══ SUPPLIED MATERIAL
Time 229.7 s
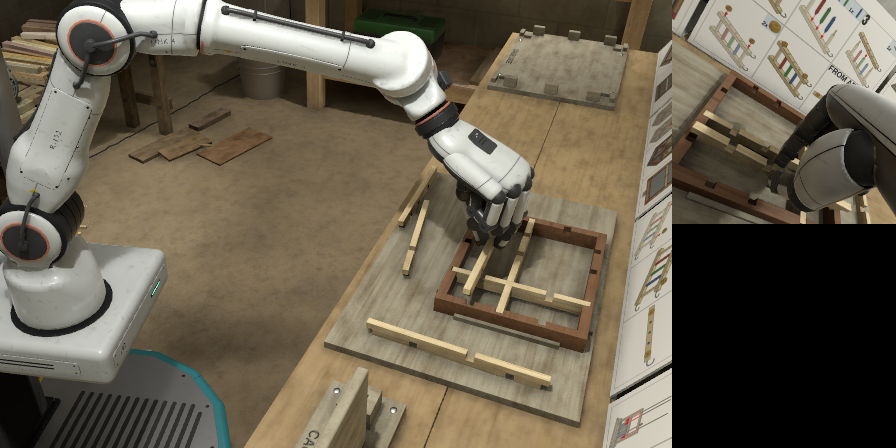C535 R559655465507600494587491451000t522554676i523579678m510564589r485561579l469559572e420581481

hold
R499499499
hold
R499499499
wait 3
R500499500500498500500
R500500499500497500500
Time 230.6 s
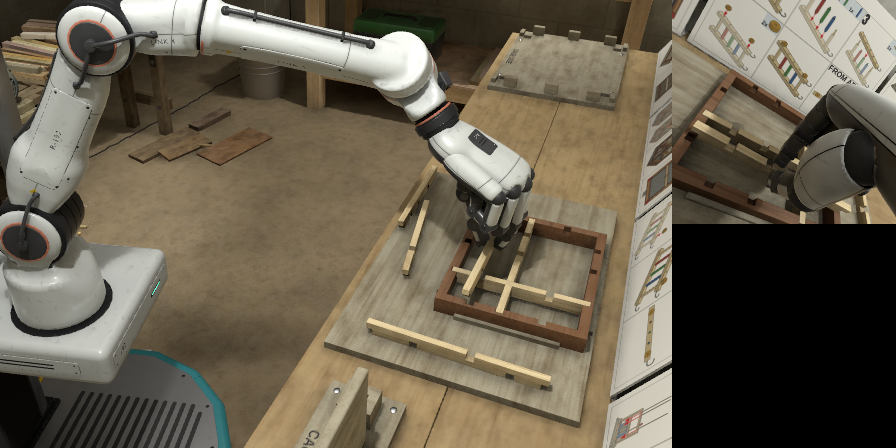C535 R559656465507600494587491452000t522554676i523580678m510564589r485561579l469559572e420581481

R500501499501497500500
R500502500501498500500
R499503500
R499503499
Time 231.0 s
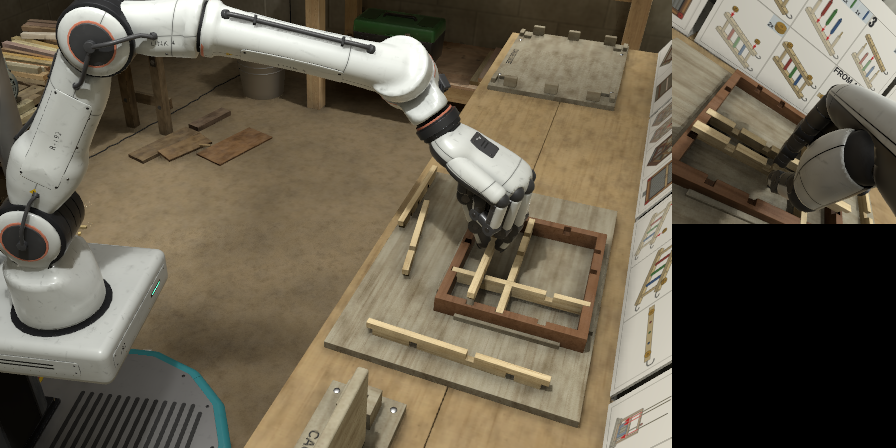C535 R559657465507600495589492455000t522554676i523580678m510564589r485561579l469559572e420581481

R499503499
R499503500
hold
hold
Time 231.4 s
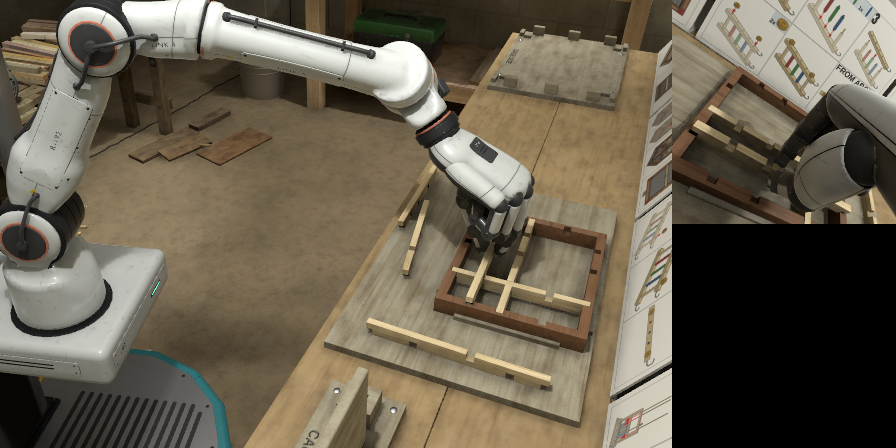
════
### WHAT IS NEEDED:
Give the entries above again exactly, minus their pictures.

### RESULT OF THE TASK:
Time 229.7 s
C535 R559655465507600494587491451000t522554676i523579678m510564589r485561579l469559572e420581481

hold
R499499499
hold
R499499499
wait 3
R500499500500498500500
R500500499500497500500
Time 230.6 s
C535 R559656465507600494587491452000t522554676i523580678m510564589r485561579l469559572e420581481

R500501499501497500500
R500502500501498500500
R499503500
R499503499
Time 231.0 s
C535 R559657465507600495589492455000t522554676i523580678m510564589r485561579l469559572e420581481

R499503499
R499503500
hold
hold
Time 231.4 s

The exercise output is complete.